Según otros textos, el vino era objeto de trueque y de limosna. Braulio, según relata en su Epístola 10, escribe a Yactato diciéndole que a cambio del obsequio de harina que éste le había hecho, le corresponde regalándole dos medidas de vino, una de aceite, aceitunas y un modio de ciruelas (DÍAZ, 1982). El vino formaba parte de las limosnas, junto con el aceite y la miel, que Masona, obispo de Mérida en tiempos de Leovogildo, repartía a los pobres de su diócesis.
García Moreno (1986) ha hecho un buen resumen de lo que puede dar de sí el estudio de las reglas monásticas, actas de concilios y otros documentos de la época que hacen referencia a donaciones, herencias, contratos, etc. La Regula Isidori debió ser escrita entre los años 615 y 624, y fue seguida básicamente por una serie de monasterios establecidos en la región de la Bética. De su lectura se desprende que las funciones económicas de aquellos monasterios eran básicamente dos: asegurar el cultivo de cereales y plantar viñas. Las necesidades monacales no debían ser pequeñas, ya que la misma regla isidoriana establece una dieta alimenticia para los monjes integrada por pan, aceite de oliva, verduras, legumbres, algo de carne los domingos y festivos, y nada menos que tres vasos de vino al día, equivalentes a medio litro por persona, salvo en los días de ayuno.
fig. 16 Escenas de la siega y la vendimia en la tierra y el cielo. Tema muy repetido en la pintura medieval. Libro del Beato de Gerona.

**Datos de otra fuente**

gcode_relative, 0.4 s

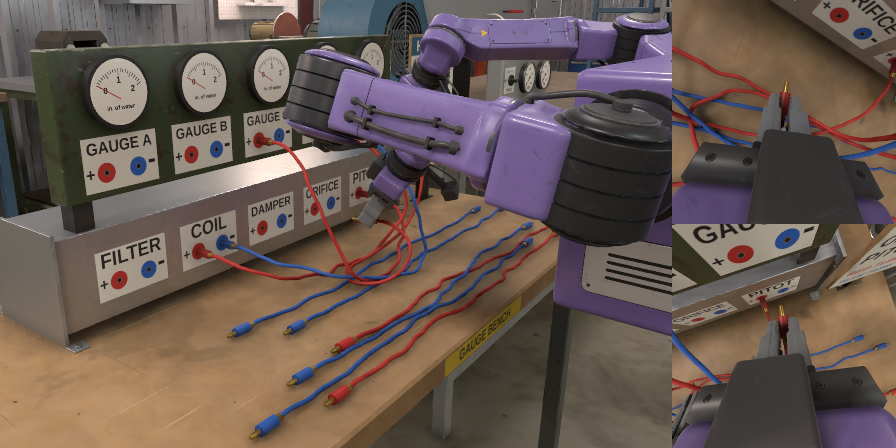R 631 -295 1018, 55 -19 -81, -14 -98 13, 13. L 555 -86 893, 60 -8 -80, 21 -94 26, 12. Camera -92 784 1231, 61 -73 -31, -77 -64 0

La Regla de San Fructuoso, escrita hacia el año 640 y con aplicación a monasterios del noroeste peninsular, sobre todo en Galicia y el Bierzo, establece una dieta mucho más parca y acorde con los productos de la zona: algo de pescado, grasas animales en lugar de aceite de oliva (que aquí no hay) y solo un vaso de vino (1/6 de litro) por monje al día. Esta cantidad, que equivale a un tercio de la ración isidoriana, podría deberse a la escasez de viñas o simplemente a una mayor sobriedad de la regla fructuosiana, pero en todo caso, obligaba a los monasterios a mantener viñas propias. Otra prueba evidente de la importancia que las autoridades civil y eclesiástica daban al viñedo son algunas disposiciones como la dictada por Chindasvinto estableciendo como tiempo de vacaciones para los tribunales de justicia el período comprendido entre el 17 de septiembre y el 18 de octubre, por coincidir con la vendimia. Por su parte la Iglesia, en el Séptimo Concilio de Toledo, al decretar que los obispos sufragáneos pasasen un mes cada año en la capital, ponía como excepción los períodos de siega y vendimia, al objeto de que los obispos pudieran atender más de cerca estas operaciones. La protección de los viñedos estaba recogida en leyes en las que se penaba la destrucción de un viñedo con la entrega de dos por el mismo valor, por considerar que el trabajo de plantar y criar una viña así lo merecía. El vino llegó incluso a ser “moneda” de pago en especies: el Concilio de Tarragona del año 516 estableció la obligación de los clérigos que hubiesen prestado dinero a recibir su pago en vino o trigo. fig. 16
No hay muchas noticias sobre plantaciones, pero sí las suficientes para confirmar que éstas se llevaron a cabo incluso en lugares de clima tan extremo como podía ser la Sierra de Avila, a mil metros de altitud, junto a campos de fresas, o en las tierras de Sobrarbe, en el Alto Aragón, donde el propietario Vicente de Asan poseía algunas viñas. En Placencia (20 km al norte de Huesca) sobre las estribaciones de la Sierra Guara se hizo una plantación de 200 hectáreas (GRACIA, 1986). Las excavaciones arqueológicas, sin embargo, arrojan un pobre balance por el momento. Los restos de una gran villa tardorromana, pero en pleno uso en el siglo VI, encontrados en la actual Dehesa de la Cocosa, a 17 km al sur de Badajoz, contienen abundantes fragmentos de dolia para el almacenaje del vino. En Seròs (Lérida) ha sido descubierta una gran prensa y varias bodegas que almacenaban grandes botas de madera para guardar el vino, aunque se trata de un establecimento fechado ya a comienzos del siglo VIII (GODOY y VILELLA, 1987). También de comienzos del siglo VIII es el famoso pacto establecido en 713 entre Teodomiro, gobernador de Orihuela, y el nuevo señor musulmán Abd Al-Azíz, en el que se estipula que cada hombre libre deberá pagar a los nuevos señores “un dinar, 4 medidas de trigo, 4 de cebada, 4 cántaros de mosto o vinagre, 2 de miel y 1 de aceite”, lo que es un fiel reflejo de la agricultura que en aquellos momentos se practicaba en la región del Bajo Segura (LLOBREGAT, 1973). 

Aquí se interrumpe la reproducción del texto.